Rabu 04 Sep 2013 16:32 WIB

BPK Beberkan Alasan Keterlambatan Laporan Kerugian Negara Hambalang

Rep: Bilal Ramadhan/ Red: A.Syalaby Ichsan
 Ketua KPK Abraham Samad (kanan) bersama Ketua Badan Pemeriksa Keuangan (BPK) Hadi Poernomo (kiri) saat memberikan konferensi pers di gedung KPK, Jakarta, Rabu (4/9).   (Republika/ Wihdan)
Ketua KPK Abraham Samad (kanan) bersama Ketua Badan Pemeriksa Keuangan (BPK) Hadi Poernomo (kiri) saat memberikan konferensi pers di gedung KPK, Jakarta, Rabu (4/9). (Republika/ Wihdan)

REPUBLIKA.CO.ID, JAKARTA -- Ketua Badan Pemeriksa Keuangan (BPK) Hadi Poernomo mengatakan, lambannya proses penghitungan kerugian negara karena secara definitif, harus diketahui unsur pidana dalam unsur kerugian negara.

Dia mengungkapkan, BPK harus tetap pro yustisia. Jadi, ujarnya, harus ada kordinasi antara penyidik KPK dan pemeriksa BPK untuk menentukan kerugian negara dalam proyek ini.

Menurutnya, DPR meminta BPK menyelesaikan laporan audit investigatif sedangkan KPK meminta laporan penghitungan kerugian negara terkait proyek Hambalang.

Mantan Dirjen Pajak itu menjelaskan, dalam laporan audit investigatif, Kementerian Pekerjaan Umum (PU) memang terlambat memberikannya. Setelah itu, BPK mengadakan berita acara permintaan keterangan.
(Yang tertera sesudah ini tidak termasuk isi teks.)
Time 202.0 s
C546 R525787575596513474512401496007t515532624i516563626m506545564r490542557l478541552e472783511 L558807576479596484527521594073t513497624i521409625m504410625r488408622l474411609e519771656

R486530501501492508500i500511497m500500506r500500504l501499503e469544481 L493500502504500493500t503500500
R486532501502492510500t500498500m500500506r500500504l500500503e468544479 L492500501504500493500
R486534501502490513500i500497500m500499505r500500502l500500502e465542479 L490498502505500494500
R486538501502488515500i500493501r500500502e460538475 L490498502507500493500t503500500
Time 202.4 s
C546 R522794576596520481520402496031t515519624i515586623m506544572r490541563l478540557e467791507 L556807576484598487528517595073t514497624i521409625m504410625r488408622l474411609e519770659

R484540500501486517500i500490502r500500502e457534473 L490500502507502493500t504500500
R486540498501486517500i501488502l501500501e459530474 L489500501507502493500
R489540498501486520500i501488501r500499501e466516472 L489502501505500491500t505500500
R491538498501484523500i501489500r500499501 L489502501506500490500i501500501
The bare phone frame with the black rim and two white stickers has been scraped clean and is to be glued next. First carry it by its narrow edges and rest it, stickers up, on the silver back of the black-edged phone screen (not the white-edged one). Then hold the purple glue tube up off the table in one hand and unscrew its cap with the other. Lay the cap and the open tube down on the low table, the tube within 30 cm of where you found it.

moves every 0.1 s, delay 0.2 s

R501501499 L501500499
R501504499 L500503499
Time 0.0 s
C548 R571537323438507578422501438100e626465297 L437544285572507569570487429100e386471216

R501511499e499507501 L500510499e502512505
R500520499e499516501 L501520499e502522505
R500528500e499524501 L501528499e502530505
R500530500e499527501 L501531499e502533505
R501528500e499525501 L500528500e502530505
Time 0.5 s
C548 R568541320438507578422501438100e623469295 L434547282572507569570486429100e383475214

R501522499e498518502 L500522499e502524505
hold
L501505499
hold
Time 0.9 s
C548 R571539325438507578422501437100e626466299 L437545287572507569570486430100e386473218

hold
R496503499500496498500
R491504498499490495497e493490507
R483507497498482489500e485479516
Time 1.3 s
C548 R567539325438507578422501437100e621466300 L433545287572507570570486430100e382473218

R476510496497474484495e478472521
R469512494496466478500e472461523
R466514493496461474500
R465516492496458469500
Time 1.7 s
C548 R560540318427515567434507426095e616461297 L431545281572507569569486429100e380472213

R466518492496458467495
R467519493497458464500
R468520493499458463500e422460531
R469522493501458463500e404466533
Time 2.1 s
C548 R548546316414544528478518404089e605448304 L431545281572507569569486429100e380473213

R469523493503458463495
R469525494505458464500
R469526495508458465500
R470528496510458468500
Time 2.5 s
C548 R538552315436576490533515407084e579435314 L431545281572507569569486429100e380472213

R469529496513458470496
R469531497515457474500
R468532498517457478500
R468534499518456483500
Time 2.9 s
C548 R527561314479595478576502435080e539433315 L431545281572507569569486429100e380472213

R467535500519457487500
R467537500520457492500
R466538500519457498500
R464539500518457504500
Maka dari itu, laporan investigasi baru selesai pada 22 Agustus 2013 lalu yang telah dilengkapi dengan permintaan kepada pihak-pihak sebanyak 166 orang - 30 orang di antaranya merupakan anggota DPR. Pada 23 Agustus 2013, BPK menyerahkan hasil audit investigatif kepada DPR dan KPK.

Ia membantah adanya intervensi dalam laporan audit investigatif yang dilakukan BPK. Ia juga membantah adanya data yang hilang dalam laporan tersebut.

Menurutnya, usai memeriksa, pemeriksa BPK selalu melaporkan konsep laporan pemeriksaan kepada pimpinan BPK untuk disidangkan dan dicocokkan dengan peraturan dan undang-undang yang berlaku.

Dalam peraturan, lanjutnya, BPK hanya dapat melakukan pemeriksaan terhadap perencanaan, pelaksanaanm pengawasan dan pertanggungjawaban kerugian negara. Hal ini juga sudah dimasukkan ke dalam Kertas Kerja Pemeriksaan (KKP).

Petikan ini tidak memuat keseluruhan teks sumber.